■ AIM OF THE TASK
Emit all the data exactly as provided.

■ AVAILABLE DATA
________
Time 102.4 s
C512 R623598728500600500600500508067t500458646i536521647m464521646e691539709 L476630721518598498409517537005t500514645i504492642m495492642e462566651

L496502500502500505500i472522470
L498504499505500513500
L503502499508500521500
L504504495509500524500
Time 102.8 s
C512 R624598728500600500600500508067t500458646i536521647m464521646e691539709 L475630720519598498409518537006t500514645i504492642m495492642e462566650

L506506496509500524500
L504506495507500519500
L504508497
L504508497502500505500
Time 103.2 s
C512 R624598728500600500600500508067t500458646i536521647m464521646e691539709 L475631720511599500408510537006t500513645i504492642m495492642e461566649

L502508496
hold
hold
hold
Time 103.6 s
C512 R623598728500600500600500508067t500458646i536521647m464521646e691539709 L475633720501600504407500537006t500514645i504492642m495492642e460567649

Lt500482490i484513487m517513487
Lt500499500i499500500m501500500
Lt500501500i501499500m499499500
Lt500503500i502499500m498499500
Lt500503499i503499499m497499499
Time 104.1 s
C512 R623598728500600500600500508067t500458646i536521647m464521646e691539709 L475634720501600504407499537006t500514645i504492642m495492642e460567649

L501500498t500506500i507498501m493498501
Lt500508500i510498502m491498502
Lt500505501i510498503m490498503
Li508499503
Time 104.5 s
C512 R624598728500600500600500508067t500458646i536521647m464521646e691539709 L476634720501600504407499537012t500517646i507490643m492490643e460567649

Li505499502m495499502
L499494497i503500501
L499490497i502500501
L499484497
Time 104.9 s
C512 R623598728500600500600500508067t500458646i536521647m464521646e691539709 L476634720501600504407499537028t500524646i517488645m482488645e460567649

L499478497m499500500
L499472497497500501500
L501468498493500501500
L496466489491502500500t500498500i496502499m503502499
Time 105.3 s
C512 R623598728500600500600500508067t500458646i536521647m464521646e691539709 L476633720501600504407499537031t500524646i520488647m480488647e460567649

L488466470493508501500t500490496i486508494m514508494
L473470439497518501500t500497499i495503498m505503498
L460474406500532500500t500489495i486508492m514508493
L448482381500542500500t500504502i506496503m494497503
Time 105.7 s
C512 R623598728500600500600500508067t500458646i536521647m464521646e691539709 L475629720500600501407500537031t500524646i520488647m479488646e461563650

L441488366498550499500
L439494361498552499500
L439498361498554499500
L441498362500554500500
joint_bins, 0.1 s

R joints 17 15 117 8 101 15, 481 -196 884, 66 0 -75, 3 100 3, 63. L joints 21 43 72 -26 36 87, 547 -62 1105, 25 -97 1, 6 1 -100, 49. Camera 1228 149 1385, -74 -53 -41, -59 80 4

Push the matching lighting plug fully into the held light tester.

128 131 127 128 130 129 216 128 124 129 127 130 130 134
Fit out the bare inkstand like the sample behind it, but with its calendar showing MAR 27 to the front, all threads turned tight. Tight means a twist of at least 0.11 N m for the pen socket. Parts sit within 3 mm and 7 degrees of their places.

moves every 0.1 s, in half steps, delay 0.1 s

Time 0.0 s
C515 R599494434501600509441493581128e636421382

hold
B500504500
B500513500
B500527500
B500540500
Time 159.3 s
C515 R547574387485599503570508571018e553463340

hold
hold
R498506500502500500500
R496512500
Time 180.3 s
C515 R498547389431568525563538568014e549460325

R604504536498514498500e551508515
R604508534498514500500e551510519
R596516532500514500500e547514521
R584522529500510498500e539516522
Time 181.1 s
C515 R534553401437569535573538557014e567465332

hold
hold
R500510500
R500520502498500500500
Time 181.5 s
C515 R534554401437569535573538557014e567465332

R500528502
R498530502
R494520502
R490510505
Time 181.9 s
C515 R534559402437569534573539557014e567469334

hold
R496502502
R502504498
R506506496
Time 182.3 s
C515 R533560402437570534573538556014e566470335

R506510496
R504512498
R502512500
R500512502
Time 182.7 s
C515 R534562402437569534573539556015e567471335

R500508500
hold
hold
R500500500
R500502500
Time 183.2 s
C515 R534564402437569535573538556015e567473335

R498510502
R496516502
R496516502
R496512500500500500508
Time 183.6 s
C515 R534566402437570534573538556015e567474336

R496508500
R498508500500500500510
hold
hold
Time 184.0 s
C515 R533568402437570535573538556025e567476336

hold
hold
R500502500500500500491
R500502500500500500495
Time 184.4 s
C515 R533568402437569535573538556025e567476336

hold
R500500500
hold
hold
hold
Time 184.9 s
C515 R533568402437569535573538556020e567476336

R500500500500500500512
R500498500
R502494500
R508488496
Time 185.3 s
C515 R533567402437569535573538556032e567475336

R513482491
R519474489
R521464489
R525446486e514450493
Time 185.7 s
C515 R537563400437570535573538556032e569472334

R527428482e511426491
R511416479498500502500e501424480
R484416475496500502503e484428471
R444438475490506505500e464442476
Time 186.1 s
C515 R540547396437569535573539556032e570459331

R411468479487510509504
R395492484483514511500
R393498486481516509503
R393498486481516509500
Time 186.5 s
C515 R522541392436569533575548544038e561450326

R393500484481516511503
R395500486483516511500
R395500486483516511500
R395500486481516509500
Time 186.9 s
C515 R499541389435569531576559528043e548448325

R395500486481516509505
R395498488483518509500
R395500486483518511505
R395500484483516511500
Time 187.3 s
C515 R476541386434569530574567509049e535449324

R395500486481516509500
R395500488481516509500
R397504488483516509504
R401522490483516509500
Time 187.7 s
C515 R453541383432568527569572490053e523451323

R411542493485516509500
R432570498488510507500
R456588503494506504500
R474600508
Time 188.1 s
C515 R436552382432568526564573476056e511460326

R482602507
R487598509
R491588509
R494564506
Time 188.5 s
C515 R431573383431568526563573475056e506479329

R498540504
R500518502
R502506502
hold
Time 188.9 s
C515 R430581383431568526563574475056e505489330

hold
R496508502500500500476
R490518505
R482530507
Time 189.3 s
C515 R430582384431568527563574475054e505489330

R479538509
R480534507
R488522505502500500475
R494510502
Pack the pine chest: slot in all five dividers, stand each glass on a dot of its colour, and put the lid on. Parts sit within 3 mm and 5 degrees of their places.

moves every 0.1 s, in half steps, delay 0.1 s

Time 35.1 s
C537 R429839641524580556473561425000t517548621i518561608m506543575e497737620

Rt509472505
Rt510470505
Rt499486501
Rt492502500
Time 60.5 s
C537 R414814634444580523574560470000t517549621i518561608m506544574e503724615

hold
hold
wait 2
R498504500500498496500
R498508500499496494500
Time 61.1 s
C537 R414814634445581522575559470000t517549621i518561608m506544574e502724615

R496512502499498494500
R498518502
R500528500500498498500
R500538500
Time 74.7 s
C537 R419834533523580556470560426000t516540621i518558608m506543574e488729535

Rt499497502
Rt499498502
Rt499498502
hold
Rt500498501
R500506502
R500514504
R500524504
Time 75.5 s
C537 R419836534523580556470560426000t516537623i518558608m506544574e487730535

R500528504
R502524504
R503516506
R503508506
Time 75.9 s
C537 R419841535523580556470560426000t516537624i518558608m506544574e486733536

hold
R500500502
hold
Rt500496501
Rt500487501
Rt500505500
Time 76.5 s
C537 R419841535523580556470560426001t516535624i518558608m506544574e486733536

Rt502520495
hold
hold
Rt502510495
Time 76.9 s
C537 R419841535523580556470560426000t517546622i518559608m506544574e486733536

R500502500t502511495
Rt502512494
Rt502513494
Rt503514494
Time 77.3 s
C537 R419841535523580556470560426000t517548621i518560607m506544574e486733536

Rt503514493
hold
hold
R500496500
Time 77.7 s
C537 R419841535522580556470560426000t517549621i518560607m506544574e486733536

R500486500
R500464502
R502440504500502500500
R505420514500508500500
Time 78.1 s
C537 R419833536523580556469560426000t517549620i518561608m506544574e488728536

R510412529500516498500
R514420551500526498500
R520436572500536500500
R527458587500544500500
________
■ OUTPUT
Time 102.4 s
C512 R623598728500600500600500508067t500458646i536521647m464521646e691539709 L476630721518598498409517537005t500514645i504492642m495492642e462566651

L496502500502500505500i472522470
L498504499505500513500
L503502499508500521500
L504504495509500524500
Time 102.8 s
C512 R624598728500600500600500508067t500458646i536521647m464521646e691539709 L475630720519598498409518537006t500514645i504492642m495492642e462566650

L506506496509500524500
L504506495507500519500
L504508497
L504508497502500505500
Time 103.2 s
C512 R624598728500600500600500508067t500458646i536521647m464521646e691539709 L475631720511599500408510537006t500513645i504492642m495492642e461566649

L502508496
hold
hold
hold
Time 103.6 s
C512 R623598728500600500600500508067t500458646i536521647m464521646e691539709 L475633720501600504407500537006t500514645i504492642m495492642e460567649

Lt500482490i484513487m517513487
Lt500499500i499500500m501500500
Lt500501500i501499500m499499500
Lt500503500i502499500m498499500
Lt500503499i503499499m497499499
Time 104.1 s
C512 R623598728500600500600500508067t500458646i536521647m464521646e691539709 L475634720501600504407499537006t500514645i504492642m495492642e460567649

L501500498t500506500i507498501m493498501
Lt500508500i510498502m491498502
Lt500505501i510498503m490498503
Li508499503
Time 104.5 s
C512 R624598728500600500600500508067t500458646i536521647m464521646e691539709 L476634720501600504407499537012t500517646i507490643m492490643e460567649

Li505499502m495499502
L499494497i503500501
L499490497i502500501
L499484497
Time 104.9 s
C512 R623598728500600500600500508067t500458646i536521647m464521646e691539709 L476634720501600504407499537028t500524646i517488645m482488645e460567649

L499478497m499500500
L499472497497500501500
L501468498493500501500
L496466489491502500500t500498500i496502499m503502499
Time 105.3 s
C512 R623598728500600500600500508067t500458646i536521647m464521646e691539709 L476633720501600504407499537031t500524646i520488647m480488647e460567649

L488466470493508501500t500490496i486508494m514508494
L473470439497518501500t500497499i495503498m505503498
L460474406500532500500t500489495i486508492m514508493
L448482381500542500500t500504502i506496503m494497503
Time 105.7 s
C512 R623598728500600500600500508067t500458646i536521647m464521646e691539709 L475629720500600501407500537031t500524646i520488647m479488646e461563650

L441488366498550499500
L439494361498552499500
L439498361498554499500
L441498362500554500500
joint_bins, 0.1 s

R joints 17 15 117 8 101 15, 481 -196 884, 66 0 -75, 3 100 3, 63. L joints 21 43 72 -26 36 87, 547 -62 1105, 25 -97 1, 6 1 -100, 49. Camera 1228 149 1385, -74 -53 -41, -59 80 4

Push the matching lighting plug fully into the held light tester.

128 131 127 128 130 129 216 128 124 129 127 130 130 134
Fit out the bare inkstand like the sample behind it, but with its calendar showing MAR 27 to the front, all threads turned tight. Tight means a twist of at least 0.11 N m for the pen socket. Parts sit within 3 mm and 7 degrees of their places.

moves every 0.1 s, in half steps, delay 0.1 s

Time 0.0 s
C515 R599494434501600509441493581128e636421382

hold
B500504500
B500513500
B500527500
B500540500
Time 159.3 s
C515 R547574387485599503570508571018e553463340

hold
hold
R498506500502500500500
R496512500
Time 180.3 s
C515 R498547389431568525563538568014e549460325

R604504536498514498500e551508515
R604508534498514500500e551510519
R596516532500514500500e547514521
R584522529500510498500e539516522
Time 181.1 s
C515 R534553401437569535573538557014e567465332

hold
hold
R500510500
R500520502498500500500
Time 181.5 s
C515 R534554401437569535573538557014e567465332

R500528502
R498530502
R494520502
R490510505
Time 181.9 s
C515 R534559402437569534573539557014e567469334

hold
R496502502
R502504498
R506506496
Time 182.3 s
C515 R533560402437570534573538556014e566470335

R506510496
R504512498
R502512500
R500512502
Time 182.7 s
C515 R534562402437569534573539556015e567471335

R500508500
hold
hold
R500500500
R500502500
Time 183.2 s
C515 R534564402437569535573538556015e567473335

R498510502
R496516502
R496516502
R496512500500500500508
Time 183.6 s
C515 R534566402437570534573538556015e567474336

R496508500
R498508500500500500510
hold
hold
Time 184.0 s
C515 R533568402437570535573538556025e567476336

hold
hold
R500502500500500500491
R500502500500500500495
Time 184.4 s
C515 R533568402437569535573538556025e567476336

hold
R500500500
hold
hold
hold
Time 184.9 s
C515 R533568402437569535573538556020e567476336

R500500500500500500512
R500498500
R502494500
R508488496
Time 185.3 s
C515 R533567402437569535573538556032e567475336

R513482491
R519474489
R521464489
R525446486e514450493
Time 185.7 s
C515 R537563400437570535573538556032e569472334

R527428482e511426491
R511416479498500502500e501424480
R484416475496500502503e484428471
R444438475490506505500e464442476
Time 186.1 s
C515 R540547396437569535573539556032e570459331

R411468479487510509504
R395492484483514511500
R393498486481516509503
R393498486481516509500
Time 186.5 s
C515 R522541392436569533575548544038e561450326

R393500484481516511503
R395500486483516511500
R395500486483516511500
R395500486481516509500
Time 186.9 s
C515 R499541389435569531576559528043e548448325

R395500486481516509505
R395498488483518509500
R395500486483518511505
R395500484483516511500
Time 187.3 s
C515 R476541386434569530574567509049e535449324

R395500486481516509500
R395500488481516509500
R397504488483516509504
R401522490483516509500
Time 187.7 s
C515 R453541383432568527569572490053e523451323

R411542493485516509500
R432570498488510507500
R456588503494506504500
R474600508
Time 188.1 s
C515 R436552382432568526564573476056e511460326

R482602507
R487598509
R491588509
R494564506
Time 188.5 s
C515 R431573383431568526563573475056e506479329

R498540504
R500518502
R502506502
hold
Time 188.9 s
C515 R430581383431568526563574475056e505489330

hold
R496508502500500500476
R490518505
R482530507
Time 189.3 s
C515 R430582384431568527563574475054e505489330

R479538509
R480534507
R488522505502500500475
R494510502
Pack the pine chest: slot in all five dividers, stand each glass on a dot of its colour, and put the lid on. Parts sit within 3 mm and 5 degrees of their places.

moves every 0.1 s, in half steps, delay 0.1 s

Time 35.1 s
C537 R429839641524580556473561425000t517548621i518561608m506543575e497737620

Rt509472505
Rt510470505
Rt499486501
Rt492502500
Time 60.5 s
C537 R414814634444580523574560470000t517549621i518561608m506544574e503724615

hold
hold
wait 2
R498504500500498496500
R498508500499496494500
Time 61.1 s
C537 R414814634445581522575559470000t517549621i518561608m506544574e502724615

R496512502499498494500
R498518502
R500528500500498498500
R500538500
Time 74.7 s
C537 R419834533523580556470560426000t516540621i518558608m506543574e488729535

Rt499497502
Rt499498502
Rt499498502
hold
Rt500498501
R500506502
R500514504
R500524504
Time 75.5 s
C537 R419836534523580556470560426000t516537623i518558608m506544574e487730535

R500528504
R502524504
R503516506
R503508506
Time 75.9 s
C537 R419841535523580556470560426000t516537624i518558608m506544574e486733536

hold
R500500502
hold
Rt500496501
Rt500487501
Rt500505500
Time 76.5 s
C537 R419841535523580556470560426001t516535624i518558608m506544574e486733536

Rt502520495
hold
hold
Rt502510495
Time 76.9 s
C537 R419841535523580556470560426000t517546622i518559608m506544574e486733536

R500502500t502511495
Rt502512494
Rt502513494
Rt503514494
Time 77.3 s
C537 R419841535523580556470560426000t517548621i518560607m506544574e486733536

Rt503514493
hold
hold
R500496500
Time 77.7 s
C537 R419841535522580556470560426000t517549621i518560607m506544574e486733536

R500486500
R500464502
R502440504500502500500
R505420514500508500500
Time 78.1 s
C537 R419833536523580556469560426000t517549620i518561608m506544574e488728536

R510412529500516498500
R514420551500526498500
R520436572500536500500
R527458587500544500500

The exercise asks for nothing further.